SENA, Tito. Sexualidades, Estatísticas e Normalidades – A persona numerabilis nos relatórios Kinsey, Masters & Johnson e Hite. 2013. Ed. Mulheres, Florianópolis

Esse livro resulta da publicação da tese de doutorado do autor, Tito Sena, defendida no Programa de Pós Graduação Interdisciplinar em Ciências Humanas da Universidade Federal de Santa Catarina, em 2007. Cumpre destacar que a tese recebeu menção honrosa da CAPES na área interdisciplinar no ano de 2008.

Segundo as orientadoras Mara Lago e Miriam Grossi na apresentação do livro, Tito Sena, marcado pelo pensamento de Michel Foucault, fez em sua pesquisa uma verdadeira arqueologia do saber sobre sexualidade, buscando compreender a transformação desse saber no decorrer do século XX. Para tanto, procedeu à análise dos relatórios Kinsey, Masters & Johnson e Hite, publicados nos Estados Unidos entre os anos de 1948 e 1981 com os títulos: O Comportamento Sexual do Homem e O Comportamento Sexual da Mulher; A Resposta Sexual Humana e A Inadequação Sexual Humana; O Relatório Hite Sobre Sexualidade Feminina e O Relatório Hite Sobre Sexualidade Masculina.
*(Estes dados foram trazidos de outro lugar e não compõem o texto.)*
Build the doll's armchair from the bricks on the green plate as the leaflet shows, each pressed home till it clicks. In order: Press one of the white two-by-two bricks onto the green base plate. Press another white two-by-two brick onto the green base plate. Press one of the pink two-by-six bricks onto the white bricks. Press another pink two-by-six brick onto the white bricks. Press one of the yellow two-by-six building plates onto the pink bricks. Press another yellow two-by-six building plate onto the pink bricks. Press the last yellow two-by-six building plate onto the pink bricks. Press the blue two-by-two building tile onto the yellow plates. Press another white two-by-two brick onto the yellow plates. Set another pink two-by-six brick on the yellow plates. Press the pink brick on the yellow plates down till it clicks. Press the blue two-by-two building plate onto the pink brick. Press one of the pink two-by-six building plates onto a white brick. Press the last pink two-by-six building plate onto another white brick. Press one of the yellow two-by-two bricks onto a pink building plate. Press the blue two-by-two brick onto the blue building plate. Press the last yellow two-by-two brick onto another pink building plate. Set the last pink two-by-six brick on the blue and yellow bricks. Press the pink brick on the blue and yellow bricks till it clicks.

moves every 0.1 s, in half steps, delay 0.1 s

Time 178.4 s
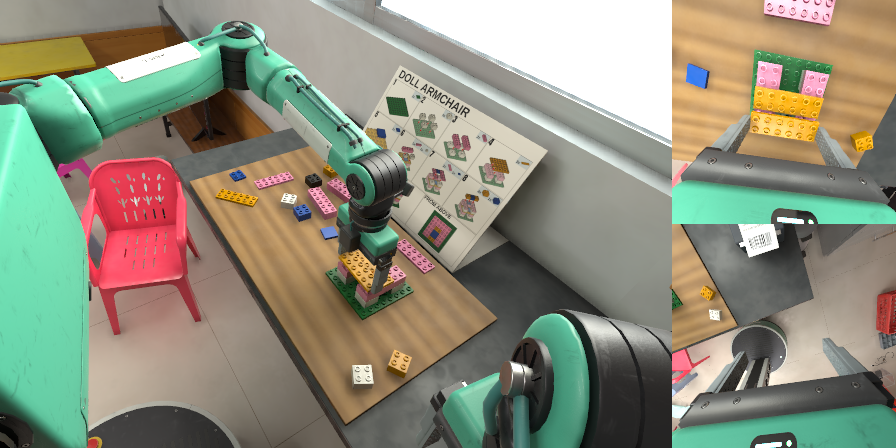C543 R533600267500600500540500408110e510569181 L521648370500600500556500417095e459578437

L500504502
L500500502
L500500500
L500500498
O surgimento desses documentos foi significativo nos contextos sociais e históricos em que foram publicados, pois passaram a descrever comportamentos sexuais relatados por homens e mulheres, o que até então não era comum.
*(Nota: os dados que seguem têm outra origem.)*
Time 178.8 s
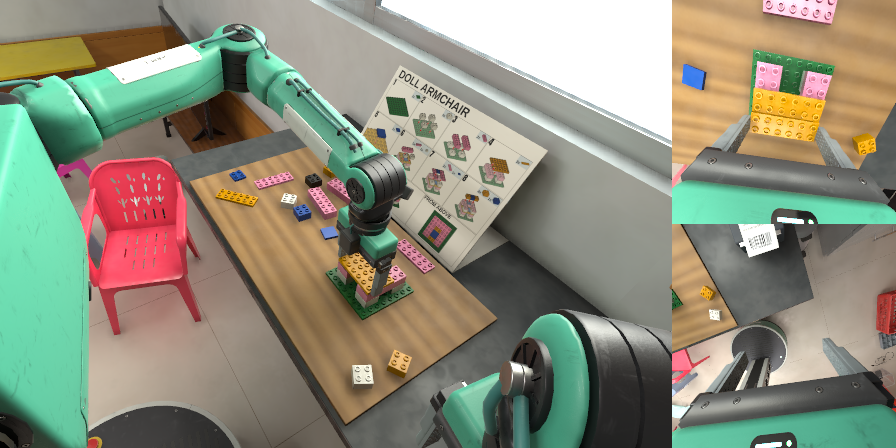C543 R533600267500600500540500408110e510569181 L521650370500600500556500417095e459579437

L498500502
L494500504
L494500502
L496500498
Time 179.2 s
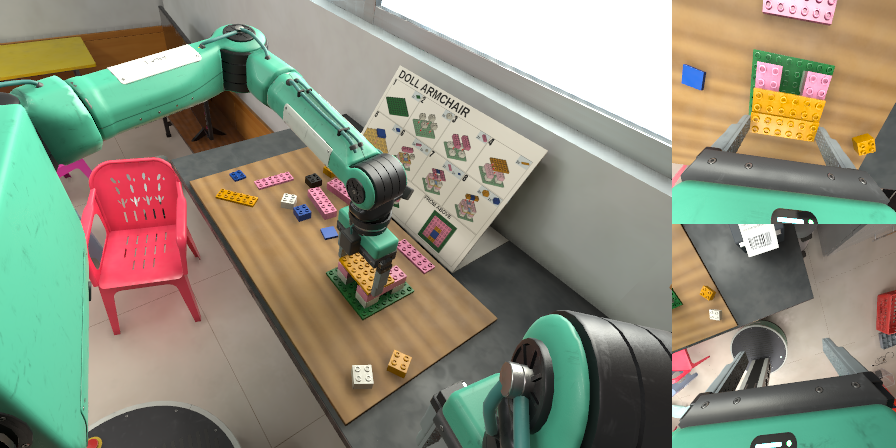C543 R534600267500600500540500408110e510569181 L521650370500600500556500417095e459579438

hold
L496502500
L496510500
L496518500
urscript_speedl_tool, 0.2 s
O livro é dividido em seis capítulos, além da introdução e da conclusão, e a partir do desenvolvimento da leitura pode-se perceber que a pesquisa realizada pelo autor não teve por objetivo analisar o conteúdo de cada um dos relatórios e suas estatísticas, mas sim o seu entorno, ou seja, a produção dos discursos que possibilitaram a emergência dos relatórios, tomados a partir de então como verdades científicas. Segundo o autor,esses discursos ajudaram a configurar um novo sujeito, que ele nomeia de persona numerabilis, ou seja, a pessoa que acaba por incorporar práticas consideradas normais de acordo com a média da população. Esse parece ser o mote do livro, mantido até as considerações finais.

Para chegar a essa conclusão, Sena utiliza-se de dois referenciais fundamentais, quais sejam: Georges Canguilhem e Michel Foucault. Do primeiro autor, foi fonte fundamental a obra O normal e o Patológico. Quanto ao segundo, as obras As palavras e as coisas, das quais se extraíram conceitos chaves para instrumentalização da pesquisa e História da Sexualidade I, A vontade de saber, no que toca à busca da verdade através da confissão, trabalhada na obra.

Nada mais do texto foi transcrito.